Opinion: It’s time for promotion-relegation in U.S. soccer – Sacramento Bee (blog)

First, let’s give some credit to Major League Soccer. For more than 20 years, the league has survived – a significant accomplishment for any of us – and is the fifth-leading professional sports league in the United States.

It even gained a national television deal a few years ago, thanks to the brokerage work of the admitted FIFA crook, Chuck Blazer, who ratted out his pals in international soccer’s governing body.

MLS’ TV ratings and attendance are going up, and the quality of play appears to be getting better. Eleven of its teams made money as of 2013, according to Forbes magazine.

You can’t argue with MLS’ incremental success – unless you’re getting frozen out of it, and that’s where the argument in favor of promotion and relegation begins. Unhappily, MLS is opposed.

“Pro-Rel,” as the insiders call it, is the concept that guides professional soccer worldwide, except in the United States. Clubs that finish at the bottom of one league drop into a lower league; teams that finish at the top of the bottom levels move up.

If applied to soccer in the United States and Canada, promotion-relegation could throw all 54 professional teams in 44 cities in three leagues in the two countries into one multitiered jumble. The sea-to-shining-sea scope might bring on another soccer popularity boom like we saw last year when new fans filled bars and plazas all over the country to watch the men’s national team in the World Cup. Promotion-relegation could even give amateur teams a chance like they get in the Lamar Hunt U.S. Open Cup now under way.

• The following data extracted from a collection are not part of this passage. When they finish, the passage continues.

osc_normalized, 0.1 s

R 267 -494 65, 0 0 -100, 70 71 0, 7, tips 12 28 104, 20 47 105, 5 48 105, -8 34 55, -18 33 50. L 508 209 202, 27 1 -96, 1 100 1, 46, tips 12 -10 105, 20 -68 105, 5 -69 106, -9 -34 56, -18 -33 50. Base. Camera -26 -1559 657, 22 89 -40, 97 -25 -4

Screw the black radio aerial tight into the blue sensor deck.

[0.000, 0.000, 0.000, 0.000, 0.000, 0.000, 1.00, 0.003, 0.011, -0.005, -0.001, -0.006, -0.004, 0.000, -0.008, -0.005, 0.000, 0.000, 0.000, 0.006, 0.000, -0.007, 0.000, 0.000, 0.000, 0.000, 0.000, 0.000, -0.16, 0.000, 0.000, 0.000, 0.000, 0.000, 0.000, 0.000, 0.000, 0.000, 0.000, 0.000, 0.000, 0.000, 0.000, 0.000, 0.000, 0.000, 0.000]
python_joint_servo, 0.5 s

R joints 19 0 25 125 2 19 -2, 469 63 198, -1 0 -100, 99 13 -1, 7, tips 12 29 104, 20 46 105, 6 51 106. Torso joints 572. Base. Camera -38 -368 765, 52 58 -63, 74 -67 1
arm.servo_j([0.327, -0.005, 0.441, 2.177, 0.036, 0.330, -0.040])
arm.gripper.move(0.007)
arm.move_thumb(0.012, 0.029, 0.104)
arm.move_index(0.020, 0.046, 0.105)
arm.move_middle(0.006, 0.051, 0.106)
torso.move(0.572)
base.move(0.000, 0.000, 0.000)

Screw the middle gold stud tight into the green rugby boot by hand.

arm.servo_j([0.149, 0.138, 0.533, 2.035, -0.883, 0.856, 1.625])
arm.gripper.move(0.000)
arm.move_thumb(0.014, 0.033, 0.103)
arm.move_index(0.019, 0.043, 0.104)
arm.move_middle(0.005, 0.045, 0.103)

The only sporting event that truly unifies the country, where hundreds of towns have a puncher’s chance at a big-league championship, is the NCAA basketball tournament. It’s also arguably the most popular sporting event in the country, bringing the business of the nation to a halt while everybody stops to see how VCU and Gonzaga are doing.

Who’s to say if soccer will ever become such a showstopper. But except for the quadrennial World Cup, it won’t generate the same nationwide electricity as long as MLS remains so rigid in its opposition to promotion-relegation.

MLS Commissioner Don Garber, at The Associated Press Sports Editors Association meeting in New York last month, looked like Tim Howard in the nets the way he knocked the suggestion of promotion-relegation over the crossbar.

“I will certainly tell you in the near term, and that near term will be a long time from now, that there will not be promotion and relegation,” Goal.com quoted Garber as saying. “It makes absolutely no sense. There is not a developed secondary division. We have union agreements. We have national television deals. We have investors who have put in billions of dollars. It is not something that is going to be able to be managed anytime soon.”

Garber’s remarks made sense only if you don’t think the system would work as wonderfully here as it does in the rest of the world. Secondary divisions such as the North American Soccer League and the United Soccer League, to which Republic FC belongs, are already in place and sanctioned by the U.S. Soccer Federation. Union and TV deals could only be improved to everyone’s benefit and investments enhanced as the sport takes off in popularity through promotion-relegation.

For a counterargument to Garber, let’s check in with Jurgen Klinsmann, coach of the U.S. men’s national team.

“I’m a deep believer in promotion-relegation systems,” Klinsmann said at a news conference last October in a discussion about his search for talent in MLS and the second-division NASL.

NASL Commissioner Bill Peterson supports it, too, telling SI.com last year, “There’s no denying the excitement it creates.”

Peterson, however, is dealing with other issues these days. Federal prosecutors accused the chairman of the NASL board of governors, Adrian Davidson, of being a bribery conduit in the FIFA scandal, forcing his ouster. NASL also has had a little problem with the USL in third-round Hunt Cup action, with six of its clubs bounced out of the tournament by third-division USL squads.

USL executives wisely stay out of the promotion-relegation discussion. It has teams such as Sacramento with eyes on MLS membership, and there is no percentage in saying anything that might upset the soccer bosses over there.

Nobody’s shackling the fans, though.

Taylor Miller, 72, is a retired lawyer new to his liking of soccer. He only recently attended his first Republic FC match, which makes him emblematic of the millions ready to be won over by the sport. Miller wore a Republic FC baseball cap the other night at the Track 7 brewery off Sutterville Road. After downing a pint, he told it straight on where he stands on promotion-relegation.

“I think it’s a great idea,” he said. “It allows small markets like Sacramento to be able to compete with larger markets on the basis of merit and to move up.” Miller shed no tears for the money men whose teams might fall if they don’t win. “In America,” Miller said, “merit counts.”

Like Al Davis said – just win, baby. Or you get relegated.